Está situada no extremo noroeste do país, e por isso, é conhecida como a esquina do México. A sua localização é considerada privilegiada por muitos imigrantes ilegais e narcotraficantes, uma vez que a escassos quilómetros a norte, fica a fronteira com os Estados Unidos. Durante muito tempo, a cidade de Tijuana foi considerada um abrigo para a criminalidade. Ainda hoje, são frequentes as lutas que envolvem os cartéis de droga locais. Contudo, em 2007, nasceu algo com o qual toda a população se passou a poder orgulhar: uma nova equipa de futebol. A iniciativa partiu de Jorge Hank Rhon, um dos homens mais ricos do México, e as razões que o levaram a isso são, no mínimo, muito especiais.
Um líder controverso
Presidente do município de Tijuana entre 2004 e 2007, Jorge Hank Rhon é uma personalidade excêntrica e bastante controversa. É dono do grupo Caliente, a maior cadeia de casinos do México – só em Tijuana existem 26 – e no seu passado sombrio, surgem acusações de violência, lavagem de dinheiro, posse de armas de alto calibre, supostas ligações ao crime organizado, tráfico de drogas, e até, imagine-se, venda de peles de animais. Todavia, nenhuma destas acusações foi até hoje comprovada.

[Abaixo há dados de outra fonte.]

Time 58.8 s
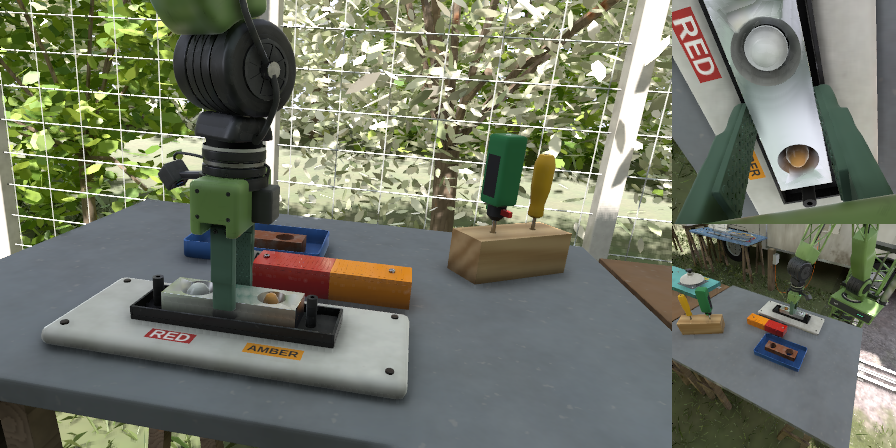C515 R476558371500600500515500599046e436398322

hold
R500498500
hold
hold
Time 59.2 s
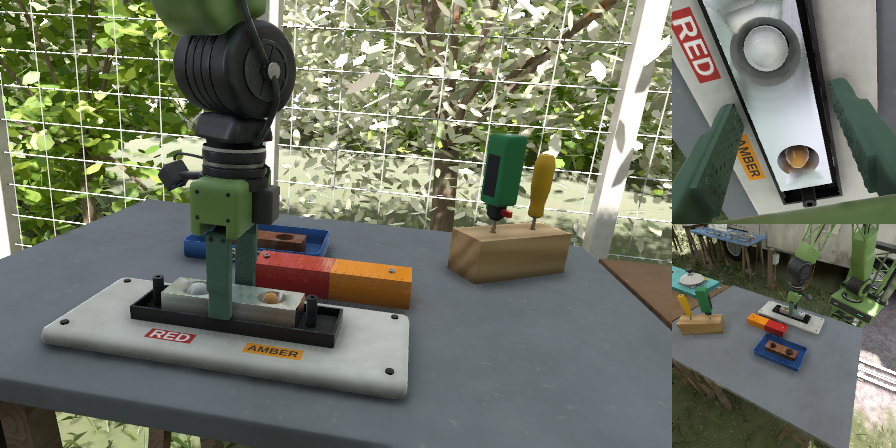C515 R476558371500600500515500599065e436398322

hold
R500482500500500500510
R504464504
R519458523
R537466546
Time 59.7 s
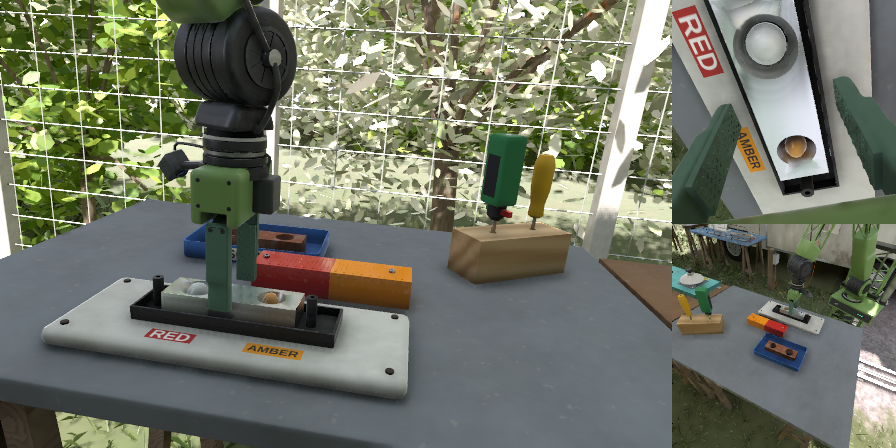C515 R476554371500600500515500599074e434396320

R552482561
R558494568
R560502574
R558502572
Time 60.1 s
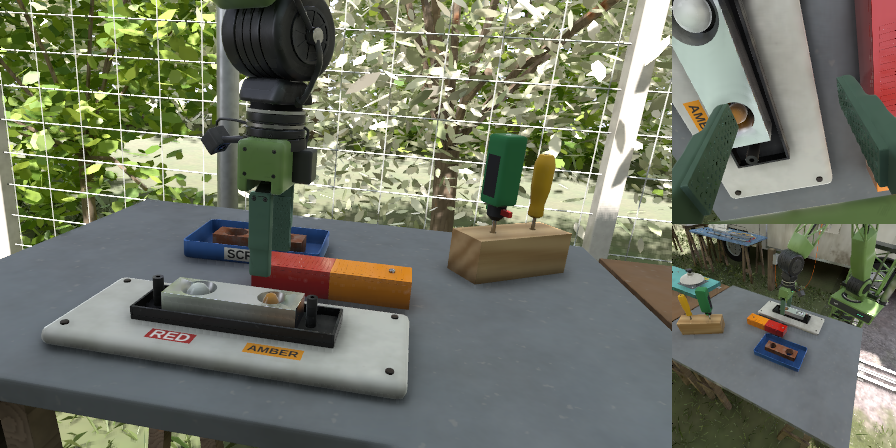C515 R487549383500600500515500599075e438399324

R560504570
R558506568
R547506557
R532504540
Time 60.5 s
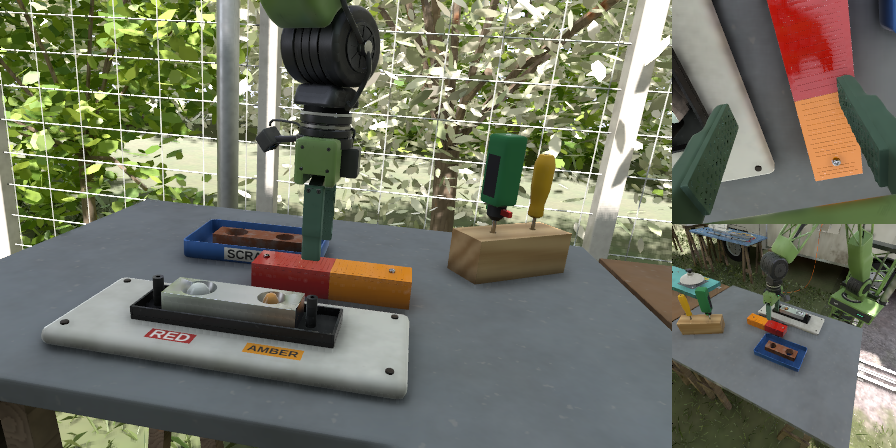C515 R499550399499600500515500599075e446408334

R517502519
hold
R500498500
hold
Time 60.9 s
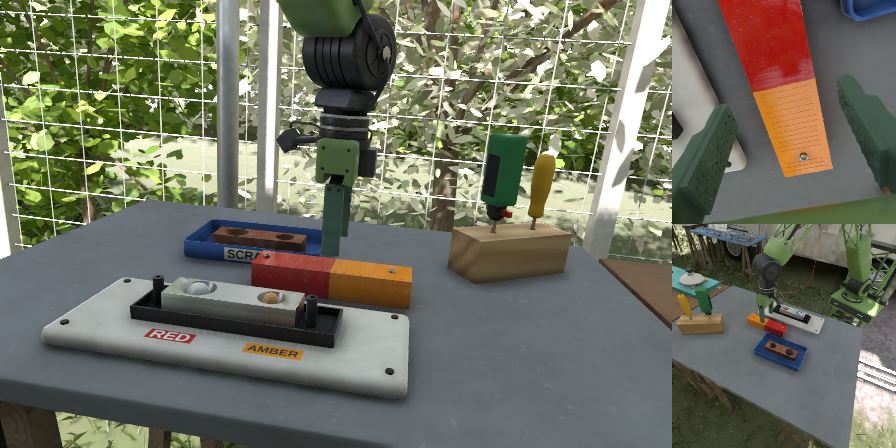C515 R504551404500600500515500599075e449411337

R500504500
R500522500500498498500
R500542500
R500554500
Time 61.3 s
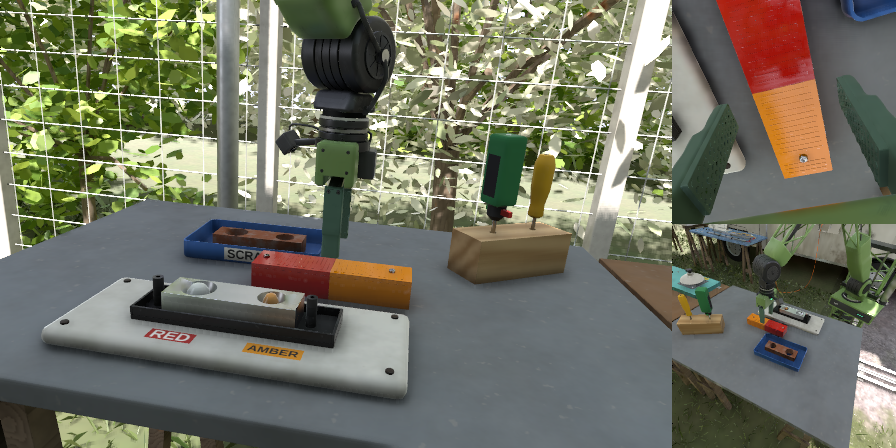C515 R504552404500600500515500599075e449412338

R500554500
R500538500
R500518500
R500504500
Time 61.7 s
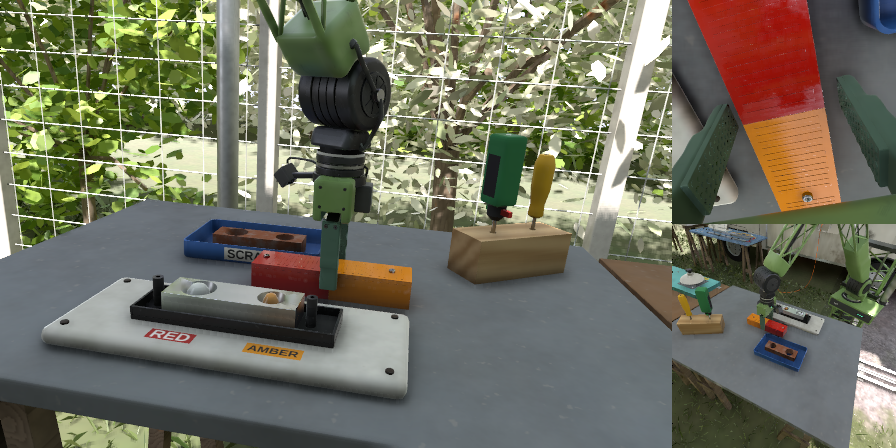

Natural de Toluca, Hank Rhon tem 19 filhos, de cinco mulheres diferentes, e uma grande paixão por animais, nomeadamente, xoloitzcuintles, uma raça de cães oriunda do México, que se caracteriza por não ter pelo. Geralmente castanhos, eram considerados sagrados pelo povo asteca. Ora, acontece que no zoológico que este milionário mexicano possui em sua casa, com mais de 20 mil animais, existia um cão da raça referida chamado Hermoso, cuja cor era vermelha. Quando este morreu, Hank Rhon decidiu criar um clube de futebol em sua homenagem.
Ascensão meteórica
Fundado a 10 de Janeiro de 2007, como Club Tijuana Xoloitzcuintles de Caliente, os Xolos de Tijuana, como são vulgarmente conhecidos, chegaram rapidamente ao topo do futebol mexicano. A subida à primeira divisão aconteceu em 2011, pela mão de Joaquín del Olmo, e o primeiro título de relevo apenas um ano e meio mais tarde. Antonio Mohamed, actualmente no Monterrey, conduziu os Xolos à conquista do Apertura 2012, e nessa mesma época, aos quartos-de-final da Taça dos Libertadores.

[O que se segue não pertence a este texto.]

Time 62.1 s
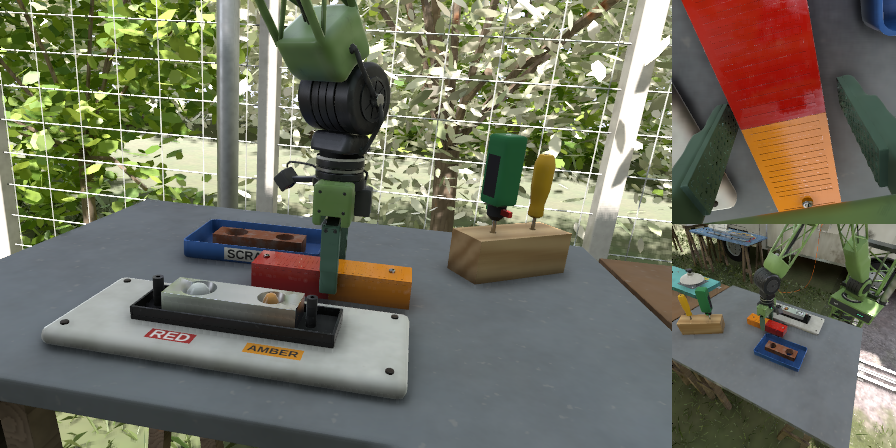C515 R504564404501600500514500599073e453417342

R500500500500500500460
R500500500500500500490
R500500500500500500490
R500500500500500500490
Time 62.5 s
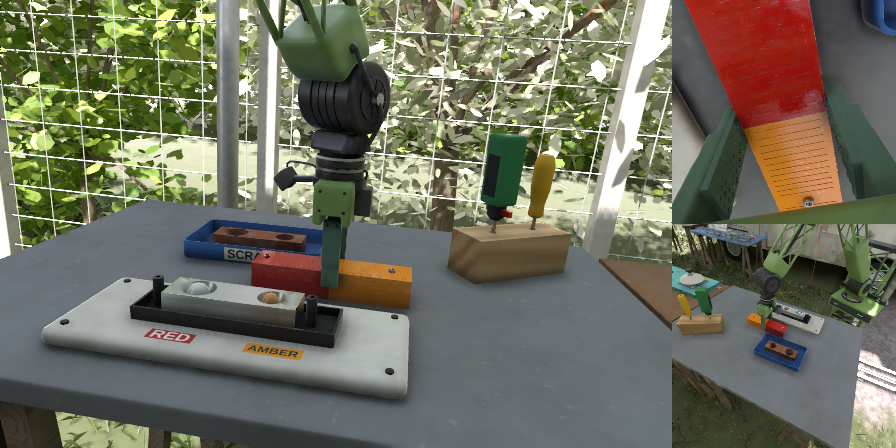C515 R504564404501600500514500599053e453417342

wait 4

Seria, de resto, após o duelo da 2ª mão, diante do Atlético Mineiro, que ‘El Turco’ se iria despedir da equipa, e de uma forma dramática. Ao minuto 93, o colombiano Duvier Riascos desperdiçou uma grande penalidade que teria colocado o conjunto mexicano nas meias-finais. Desde então, vários treinadores passaram pelo clube, mas nenhum deles logrou grande sucesso. Após o título conquistado em 2012, só por uma vez os Xolos repetiram a presença nos playoffs da Liga MX.
Uma nova Herr-era
Depois de ter sido demitido do cargo de seleccionador nacional em Julho de 2015, na sequência de uma agressão a um jornalista no aeroporto de Filadélfia, um dia após a conquista da Gold Cup, Miguel Herrera chegou a acordo com os Xolos em Novembro. No entanto, ‘Piojo’ só assumiria o comando da equipa após o Apertura 2015, que o Tijuana terminou na penúltima posição.

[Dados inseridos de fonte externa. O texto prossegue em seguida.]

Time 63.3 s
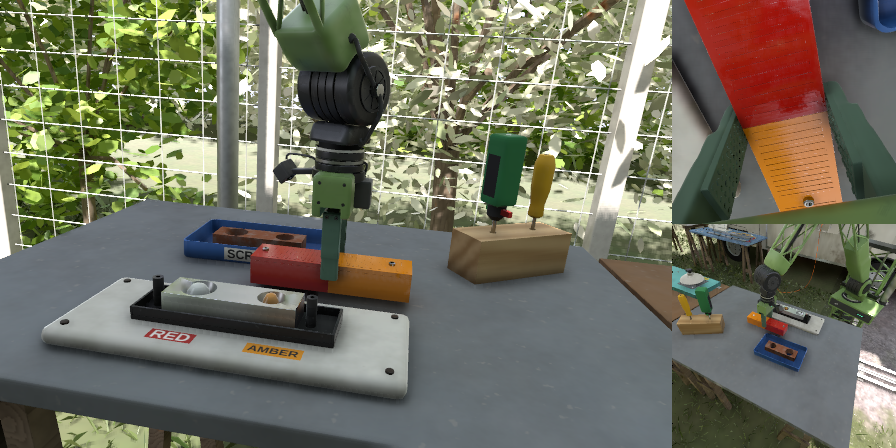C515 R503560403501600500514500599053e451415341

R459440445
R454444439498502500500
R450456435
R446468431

Logo no dia da sua apresentação, Herrera subiu a fasquia ao revelar o desejo de ser campeão. Porém, apesar da sua inegável competência e carisma, o seu impacto não foi imediato. No Clausura 2016, que se disputou na primeira metade deste ano civil, os Xolos somaram apenas três vitórias e terminaram na 14ª posição. Para piorar este cenário, o Tijuana não somou qualquer triunfo em sua casa. Foi o 4º torneio consecutivo em que a equipa ficou arredada dos playoffs.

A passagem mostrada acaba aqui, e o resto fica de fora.